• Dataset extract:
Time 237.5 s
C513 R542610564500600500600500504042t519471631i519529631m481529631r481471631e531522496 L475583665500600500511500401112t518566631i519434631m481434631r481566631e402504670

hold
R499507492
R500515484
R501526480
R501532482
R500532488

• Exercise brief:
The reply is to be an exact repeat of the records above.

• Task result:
Time 237.5 s
C513 R542610564500600500600500504042t519471631i519529631m481529631r481471631e531522496 L475583665500600500511500401112t518566631i519434631m481434631r481566631e402504670

hold
R499507492
R500515484
R501526480
R501532482
R500532488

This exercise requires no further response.